BUFFALO — It is a rare but valuable person who leaves a legacy before their work is complete, and colleagues say that’s just what Buffalo Game Warden Jim Seeman is doing in Wyoming.
“His perspective for impeccable ethics has been really valuable, and he is always willing to help out, answer questions and help me understand the wildlife patterns in the area,” Buffalo wildlife biologist Cheyenne Stewart said.
“He may not think about a legacy, but he will leave and already has left a legacy, even though he is still in his position,” Stewart said.
Seeman was named 2019 Shikar-Safari Wildlife Officer of the Year for Wyoming. The award, given annually in every state and Canadian province by the Shikar-Safari Club International, honors an officer whose efforts during the year display outstanding performance and achievement. Seeman has worked for The Wyoming Game and Fish Department for 27 years, beginning his career in 1992 as a reservoir crew patrol officer before being promoted to a warden trainee. His district game warden assignments included the Casper, Cody and Sheridan regions. Warden Seeman transferred to the Buffalo game warden district in 2006 where he remains stationed today.
“Jim is known as a steadfast protector of Wyoming’s wildlife and throughout his career has been known as a skilled investigator and talented interviewer,” said Rick King, WGFD chief game warden.
“His diligent enforcement efforts are not restricted to high profile species. All wildlife is important to Jim.”
For Seeman, it is simple: Wyoming is a beautiful place, and he wants to do what he can to preserve the unique way of life in this state.
“A lot of people live here for the resources, the wildlife,” Seeman said. “I think to have those people involved all the way around is beneficial for all of us. It benefits the open spaces and wildlife as well. We really need the public support, and the public in Wyoming is unique. They really support us.”
Over the years, Seeman said he’s seen a subtle but steady drop in outdoor recreation, and has also seen efforts to recruit and retain involvement in hunting and fishing. In his time, the Legislature approved electronic licensing and lowered the age of hunting to 12. There is talk that the age of hunting could be lowered again, and the state also began its hunter mentor program since Seeman has been with the department.
“These things have been a huge success,” he said. “One of the big changes I’ve seen, and it is subtle, but has been loss of recruitment of people coming into hunting.
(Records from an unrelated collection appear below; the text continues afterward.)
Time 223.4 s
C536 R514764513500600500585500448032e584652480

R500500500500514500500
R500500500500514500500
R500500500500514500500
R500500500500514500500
A lot of people when I grew up, hunting and fishing was their pastime, but nationwide that is changing and something we are worried about … We are trying things to get younger people involved.”
Probably the biggest change he’s seen, though, is the introduction of GPS technology into the field for the WGFD and outdoor enthusiasts alike.
“When I started, GPS was available but very expensive, and now, of course, GPS is on everyone’s phones,” Seeman said.
For the WGFD, this has meant more accurate herd counts, real-time data on migration patterns and the ability to do extensive studies on elk, moose and other animals across the state.
“(Seeman) is an example of a game warden who has adapted to changing times, yet continues to preserve WGFD traditions and values,” said Craig Smith, Sheridan region wildlife supervisor. “Jim carries a high case load but is efficient with his work. He dedicates time to his family and personal life, and it provides him the balance many officers never realize.”
Among his peers, Seeman is known as a true professional without concern for the limelight, fanfare or notoriety. He has gained the respect of other law enforcement agencies, landowners, the hunting and fishing public and other WGFD employees.
“Although he takes pride in mentoring other game wardens, providing investigative advice and expertise, he also assists his peers with non-enforcement tasks like investigating livestock deaths caused by trophy game animals, collaring moose for research projects and assisting our Fish Division with backcountry fish sampling,” Smith said. “He is more than deserving to be honored as Wyoming’s 2019 Shikar-Safari Officer of the Year.”
For his part, Seeman said that every warden he has worked with demonstrates a commitment to Wyoming.
“These wardens put in so much time, and some of them live in remote areas and all are extremely dedicated, all of them,” Seeman said.
The Shikar-Safari Club International is an organization dedicated to preserving wildlife through sportsmanship and conservation. Warden Seeman will be recognized and presented his award on March 19 at the Wyoming Game and Fish Commission meeting in Cody.